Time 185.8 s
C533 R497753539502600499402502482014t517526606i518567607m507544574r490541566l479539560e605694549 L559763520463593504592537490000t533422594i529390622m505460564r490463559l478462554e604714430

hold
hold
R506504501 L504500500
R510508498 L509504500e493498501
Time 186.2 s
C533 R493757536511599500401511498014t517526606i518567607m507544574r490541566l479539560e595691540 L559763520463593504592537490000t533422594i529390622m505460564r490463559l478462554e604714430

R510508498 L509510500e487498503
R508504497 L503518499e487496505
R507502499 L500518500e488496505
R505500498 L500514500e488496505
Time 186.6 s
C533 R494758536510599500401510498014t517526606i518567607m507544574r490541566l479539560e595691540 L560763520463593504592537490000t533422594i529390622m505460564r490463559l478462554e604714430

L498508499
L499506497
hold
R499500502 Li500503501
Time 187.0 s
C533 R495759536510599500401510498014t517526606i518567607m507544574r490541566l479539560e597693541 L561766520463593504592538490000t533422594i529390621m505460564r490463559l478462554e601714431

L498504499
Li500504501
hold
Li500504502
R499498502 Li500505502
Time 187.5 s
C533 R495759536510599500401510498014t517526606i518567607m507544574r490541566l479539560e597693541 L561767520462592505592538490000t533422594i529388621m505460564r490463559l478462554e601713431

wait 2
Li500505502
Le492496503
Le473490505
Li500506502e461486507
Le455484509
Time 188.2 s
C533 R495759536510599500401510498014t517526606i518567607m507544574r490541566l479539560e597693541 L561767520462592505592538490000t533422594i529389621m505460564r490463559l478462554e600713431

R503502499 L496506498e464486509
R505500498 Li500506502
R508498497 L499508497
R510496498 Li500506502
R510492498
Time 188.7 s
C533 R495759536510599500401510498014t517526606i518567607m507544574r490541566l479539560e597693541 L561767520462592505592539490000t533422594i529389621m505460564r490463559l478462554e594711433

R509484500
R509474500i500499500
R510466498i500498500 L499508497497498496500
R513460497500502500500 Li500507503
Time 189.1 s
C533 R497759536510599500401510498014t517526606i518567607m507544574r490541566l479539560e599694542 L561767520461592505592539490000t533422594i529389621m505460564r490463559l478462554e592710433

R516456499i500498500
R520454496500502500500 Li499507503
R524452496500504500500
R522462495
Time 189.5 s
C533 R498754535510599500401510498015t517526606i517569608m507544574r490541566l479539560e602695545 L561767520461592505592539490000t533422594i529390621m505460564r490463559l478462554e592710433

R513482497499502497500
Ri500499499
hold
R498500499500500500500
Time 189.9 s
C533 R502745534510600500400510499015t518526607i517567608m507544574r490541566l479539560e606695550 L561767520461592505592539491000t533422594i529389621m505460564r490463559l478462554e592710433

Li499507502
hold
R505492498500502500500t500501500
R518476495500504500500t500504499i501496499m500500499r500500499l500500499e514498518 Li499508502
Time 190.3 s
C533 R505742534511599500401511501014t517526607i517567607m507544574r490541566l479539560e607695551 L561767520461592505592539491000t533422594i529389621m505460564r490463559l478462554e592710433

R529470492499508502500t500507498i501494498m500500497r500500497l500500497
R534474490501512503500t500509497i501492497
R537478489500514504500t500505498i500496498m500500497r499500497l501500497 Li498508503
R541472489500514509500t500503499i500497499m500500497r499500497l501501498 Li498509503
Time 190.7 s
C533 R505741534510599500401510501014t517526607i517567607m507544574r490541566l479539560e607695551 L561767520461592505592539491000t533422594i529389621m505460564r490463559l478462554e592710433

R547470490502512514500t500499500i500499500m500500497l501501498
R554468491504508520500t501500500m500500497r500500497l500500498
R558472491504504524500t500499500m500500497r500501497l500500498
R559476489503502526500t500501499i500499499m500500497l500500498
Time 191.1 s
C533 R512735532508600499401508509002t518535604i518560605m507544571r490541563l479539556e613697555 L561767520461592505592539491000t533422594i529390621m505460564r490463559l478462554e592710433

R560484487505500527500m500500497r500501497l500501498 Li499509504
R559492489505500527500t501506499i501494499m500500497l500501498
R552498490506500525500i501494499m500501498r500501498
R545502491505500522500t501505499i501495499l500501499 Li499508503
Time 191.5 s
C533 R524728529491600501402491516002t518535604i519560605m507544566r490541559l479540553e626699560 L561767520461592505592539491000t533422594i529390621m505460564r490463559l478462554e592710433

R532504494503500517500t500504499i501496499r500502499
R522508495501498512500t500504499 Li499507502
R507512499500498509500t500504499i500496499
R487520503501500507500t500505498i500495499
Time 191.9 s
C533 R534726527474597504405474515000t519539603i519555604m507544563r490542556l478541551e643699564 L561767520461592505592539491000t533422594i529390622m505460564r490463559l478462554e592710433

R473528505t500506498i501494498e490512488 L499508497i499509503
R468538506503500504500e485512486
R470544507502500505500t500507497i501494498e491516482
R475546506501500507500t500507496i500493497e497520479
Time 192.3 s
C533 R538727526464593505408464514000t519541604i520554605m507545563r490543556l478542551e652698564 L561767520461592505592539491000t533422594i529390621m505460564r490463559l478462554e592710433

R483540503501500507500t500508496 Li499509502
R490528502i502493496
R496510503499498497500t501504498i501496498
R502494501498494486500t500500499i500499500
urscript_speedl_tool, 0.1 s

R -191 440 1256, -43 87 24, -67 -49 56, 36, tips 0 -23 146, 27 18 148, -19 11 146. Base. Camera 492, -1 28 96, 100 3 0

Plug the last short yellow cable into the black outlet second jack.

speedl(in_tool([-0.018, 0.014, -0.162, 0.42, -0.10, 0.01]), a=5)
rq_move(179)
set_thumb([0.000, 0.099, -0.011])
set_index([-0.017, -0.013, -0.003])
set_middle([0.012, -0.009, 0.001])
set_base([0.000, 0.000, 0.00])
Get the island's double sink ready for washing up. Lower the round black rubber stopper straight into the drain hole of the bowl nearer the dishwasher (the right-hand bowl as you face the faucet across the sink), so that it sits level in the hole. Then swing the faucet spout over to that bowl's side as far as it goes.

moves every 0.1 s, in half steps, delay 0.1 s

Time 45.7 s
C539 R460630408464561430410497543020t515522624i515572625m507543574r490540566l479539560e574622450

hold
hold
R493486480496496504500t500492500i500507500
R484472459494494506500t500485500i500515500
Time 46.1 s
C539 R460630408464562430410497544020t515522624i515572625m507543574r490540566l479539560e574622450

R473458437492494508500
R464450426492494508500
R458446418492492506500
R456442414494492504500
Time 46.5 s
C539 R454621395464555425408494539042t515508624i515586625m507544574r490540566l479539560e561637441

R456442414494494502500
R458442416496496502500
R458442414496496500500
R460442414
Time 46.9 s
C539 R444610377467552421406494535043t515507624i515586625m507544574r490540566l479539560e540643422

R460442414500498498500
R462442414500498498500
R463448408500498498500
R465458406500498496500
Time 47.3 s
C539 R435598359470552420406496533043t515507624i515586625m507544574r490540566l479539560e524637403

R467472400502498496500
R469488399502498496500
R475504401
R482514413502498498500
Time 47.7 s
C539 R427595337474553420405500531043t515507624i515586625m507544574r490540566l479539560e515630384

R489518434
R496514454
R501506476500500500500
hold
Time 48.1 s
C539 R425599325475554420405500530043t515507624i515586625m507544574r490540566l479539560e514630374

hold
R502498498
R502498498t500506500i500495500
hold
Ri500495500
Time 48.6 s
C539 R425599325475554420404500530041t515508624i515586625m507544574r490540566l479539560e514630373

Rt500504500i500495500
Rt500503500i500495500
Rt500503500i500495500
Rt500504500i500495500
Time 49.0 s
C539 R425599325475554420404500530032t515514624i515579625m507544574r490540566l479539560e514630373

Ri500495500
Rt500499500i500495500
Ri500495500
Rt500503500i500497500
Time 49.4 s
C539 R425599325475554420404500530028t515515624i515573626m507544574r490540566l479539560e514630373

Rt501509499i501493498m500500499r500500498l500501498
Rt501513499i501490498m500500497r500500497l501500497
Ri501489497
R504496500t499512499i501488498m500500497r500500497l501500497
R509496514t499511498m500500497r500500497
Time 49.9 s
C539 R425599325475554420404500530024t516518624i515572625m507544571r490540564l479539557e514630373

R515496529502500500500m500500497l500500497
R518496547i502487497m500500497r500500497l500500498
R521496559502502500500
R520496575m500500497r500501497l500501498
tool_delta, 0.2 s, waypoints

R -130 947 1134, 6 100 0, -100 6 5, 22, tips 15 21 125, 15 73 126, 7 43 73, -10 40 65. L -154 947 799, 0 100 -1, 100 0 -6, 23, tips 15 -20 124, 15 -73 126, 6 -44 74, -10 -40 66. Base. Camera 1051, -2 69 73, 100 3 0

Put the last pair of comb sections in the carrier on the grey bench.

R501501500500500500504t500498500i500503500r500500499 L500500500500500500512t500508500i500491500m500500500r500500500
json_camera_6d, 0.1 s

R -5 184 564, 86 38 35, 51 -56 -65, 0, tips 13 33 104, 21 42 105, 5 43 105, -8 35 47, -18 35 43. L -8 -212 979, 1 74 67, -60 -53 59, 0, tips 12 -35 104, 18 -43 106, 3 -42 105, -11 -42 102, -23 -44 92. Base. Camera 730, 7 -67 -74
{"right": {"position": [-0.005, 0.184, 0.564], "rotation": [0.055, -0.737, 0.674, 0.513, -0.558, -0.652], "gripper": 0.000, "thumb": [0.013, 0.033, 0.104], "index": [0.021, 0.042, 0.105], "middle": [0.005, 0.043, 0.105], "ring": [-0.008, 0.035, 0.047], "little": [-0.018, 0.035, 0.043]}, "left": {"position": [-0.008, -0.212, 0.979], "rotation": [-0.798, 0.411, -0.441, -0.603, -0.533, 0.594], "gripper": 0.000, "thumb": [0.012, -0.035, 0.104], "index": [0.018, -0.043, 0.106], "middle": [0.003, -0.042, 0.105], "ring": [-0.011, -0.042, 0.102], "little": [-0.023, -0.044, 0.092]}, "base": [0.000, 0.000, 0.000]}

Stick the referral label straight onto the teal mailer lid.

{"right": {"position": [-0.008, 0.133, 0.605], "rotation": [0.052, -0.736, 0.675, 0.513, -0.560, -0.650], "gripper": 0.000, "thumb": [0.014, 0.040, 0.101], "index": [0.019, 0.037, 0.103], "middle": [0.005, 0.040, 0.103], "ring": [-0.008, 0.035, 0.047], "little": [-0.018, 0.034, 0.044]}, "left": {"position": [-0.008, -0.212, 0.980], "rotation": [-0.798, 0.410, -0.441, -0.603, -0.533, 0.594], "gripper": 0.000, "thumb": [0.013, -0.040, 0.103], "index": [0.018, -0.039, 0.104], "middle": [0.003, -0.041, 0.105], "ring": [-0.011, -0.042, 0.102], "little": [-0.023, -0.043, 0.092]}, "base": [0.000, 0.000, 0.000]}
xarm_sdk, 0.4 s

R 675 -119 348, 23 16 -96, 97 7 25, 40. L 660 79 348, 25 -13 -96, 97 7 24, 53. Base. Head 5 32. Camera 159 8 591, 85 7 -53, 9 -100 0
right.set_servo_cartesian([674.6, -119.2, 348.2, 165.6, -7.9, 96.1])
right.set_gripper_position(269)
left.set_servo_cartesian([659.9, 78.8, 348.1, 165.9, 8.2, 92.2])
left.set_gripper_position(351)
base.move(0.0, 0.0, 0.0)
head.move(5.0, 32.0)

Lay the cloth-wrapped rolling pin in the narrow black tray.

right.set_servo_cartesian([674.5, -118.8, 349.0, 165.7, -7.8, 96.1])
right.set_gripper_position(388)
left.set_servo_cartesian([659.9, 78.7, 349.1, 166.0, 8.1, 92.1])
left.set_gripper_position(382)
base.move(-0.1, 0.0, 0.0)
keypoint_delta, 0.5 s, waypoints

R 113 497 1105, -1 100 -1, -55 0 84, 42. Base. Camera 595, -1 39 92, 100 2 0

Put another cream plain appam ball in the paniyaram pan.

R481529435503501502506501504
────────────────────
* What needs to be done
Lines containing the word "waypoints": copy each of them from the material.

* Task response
tool_delta, 0.2 s, waypoints
keypoint_delta, 0.5 s, waypoints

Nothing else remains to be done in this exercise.